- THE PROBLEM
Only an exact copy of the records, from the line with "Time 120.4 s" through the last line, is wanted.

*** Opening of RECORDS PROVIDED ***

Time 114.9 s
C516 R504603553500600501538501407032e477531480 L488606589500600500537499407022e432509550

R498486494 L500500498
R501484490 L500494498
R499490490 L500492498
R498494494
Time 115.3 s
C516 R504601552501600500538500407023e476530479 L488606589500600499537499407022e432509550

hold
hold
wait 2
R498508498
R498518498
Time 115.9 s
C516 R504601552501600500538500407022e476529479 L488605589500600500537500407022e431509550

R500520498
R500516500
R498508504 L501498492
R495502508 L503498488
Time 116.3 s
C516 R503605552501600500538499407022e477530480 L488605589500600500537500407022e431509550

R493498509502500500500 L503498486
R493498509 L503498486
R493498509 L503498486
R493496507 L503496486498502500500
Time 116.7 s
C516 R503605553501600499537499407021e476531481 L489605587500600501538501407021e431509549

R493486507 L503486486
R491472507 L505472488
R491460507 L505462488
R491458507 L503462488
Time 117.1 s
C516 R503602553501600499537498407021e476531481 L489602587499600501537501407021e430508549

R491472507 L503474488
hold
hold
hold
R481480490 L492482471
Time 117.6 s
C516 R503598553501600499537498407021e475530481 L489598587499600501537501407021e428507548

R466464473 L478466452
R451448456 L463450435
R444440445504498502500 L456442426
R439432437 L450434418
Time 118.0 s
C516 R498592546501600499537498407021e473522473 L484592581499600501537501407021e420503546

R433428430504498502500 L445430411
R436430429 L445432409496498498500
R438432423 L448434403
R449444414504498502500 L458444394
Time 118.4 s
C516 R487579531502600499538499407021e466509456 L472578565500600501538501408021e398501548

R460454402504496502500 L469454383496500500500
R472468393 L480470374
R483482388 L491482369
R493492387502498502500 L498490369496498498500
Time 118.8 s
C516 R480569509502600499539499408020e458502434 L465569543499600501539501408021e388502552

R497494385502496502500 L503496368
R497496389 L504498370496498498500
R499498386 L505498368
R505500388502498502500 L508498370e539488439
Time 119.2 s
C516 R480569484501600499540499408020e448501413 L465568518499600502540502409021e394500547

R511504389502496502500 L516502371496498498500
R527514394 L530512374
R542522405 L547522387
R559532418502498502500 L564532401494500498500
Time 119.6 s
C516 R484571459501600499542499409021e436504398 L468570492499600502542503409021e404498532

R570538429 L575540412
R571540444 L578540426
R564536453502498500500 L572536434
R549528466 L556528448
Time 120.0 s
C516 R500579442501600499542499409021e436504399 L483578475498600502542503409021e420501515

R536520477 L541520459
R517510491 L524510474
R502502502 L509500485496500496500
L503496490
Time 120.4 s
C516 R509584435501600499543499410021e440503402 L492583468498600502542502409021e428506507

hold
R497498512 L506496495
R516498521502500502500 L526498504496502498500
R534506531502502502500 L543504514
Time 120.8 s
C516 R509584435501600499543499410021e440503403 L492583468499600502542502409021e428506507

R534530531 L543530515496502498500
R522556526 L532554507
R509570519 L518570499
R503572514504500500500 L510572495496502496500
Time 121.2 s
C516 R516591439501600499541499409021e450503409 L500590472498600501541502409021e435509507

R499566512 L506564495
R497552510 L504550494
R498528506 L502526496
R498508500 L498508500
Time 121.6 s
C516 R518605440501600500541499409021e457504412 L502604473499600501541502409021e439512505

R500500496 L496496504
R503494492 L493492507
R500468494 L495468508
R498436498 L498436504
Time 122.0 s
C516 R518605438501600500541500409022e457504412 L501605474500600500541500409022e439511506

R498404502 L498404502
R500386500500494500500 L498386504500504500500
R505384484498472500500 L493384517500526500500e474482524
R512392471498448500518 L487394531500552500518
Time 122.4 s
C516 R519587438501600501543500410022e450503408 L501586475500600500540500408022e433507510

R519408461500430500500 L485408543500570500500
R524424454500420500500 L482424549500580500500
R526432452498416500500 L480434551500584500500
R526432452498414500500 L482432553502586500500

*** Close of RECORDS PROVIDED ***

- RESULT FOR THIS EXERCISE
Time 120.4 s
C516 R509584435501600499543499410021e440503402 L492583468498600502542502409021e428506507

hold
R497498512 L506496495
R516498521502500502500 L526498504496502498500
R534506531502502502500 L543504514
Time 120.8 s
C516 R509584435501600499543499410021e440503403 L492583468499600502542502409021e428506507

R534530531 L543530515496502498500
R522556526 L532554507
R509570519 L518570499
R503572514504500500500 L510572495496502496500
Time 121.2 s
C516 R516591439501600499541499409021e450503409 L500590472498600501541502409021e435509507

R499566512 L506564495
R497552510 L504550494
R498528506 L502526496
R498508500 L498508500
Time 121.6 s
C516 R518605440501600500541499409021e457504412 L502604473499600501541502409021e439512505

R500500496 L496496504
R503494492 L493492507
R500468494 L495468508
R498436498 L498436504
Time 122.0 s
C516 R518605438501600500541500409022e457504412 L501605474500600500541500409022e439511506

R498404502 L498404502
R500386500500494500500 L498386504500504500500
R505384484498472500500 L493384517500526500500e474482524
R512392471498448500518 L487394531500552500518
Time 122.4 s
C516 R519587438501600501543500410022e450503408 L501586475500600500540500408022e433507510

R519408461500430500500 L485408543500570500500
R524424454500420500500 L482424549500580500500
R526432452498416500500 L480434551500584500500
R526432452498414500500 L482432553502586500500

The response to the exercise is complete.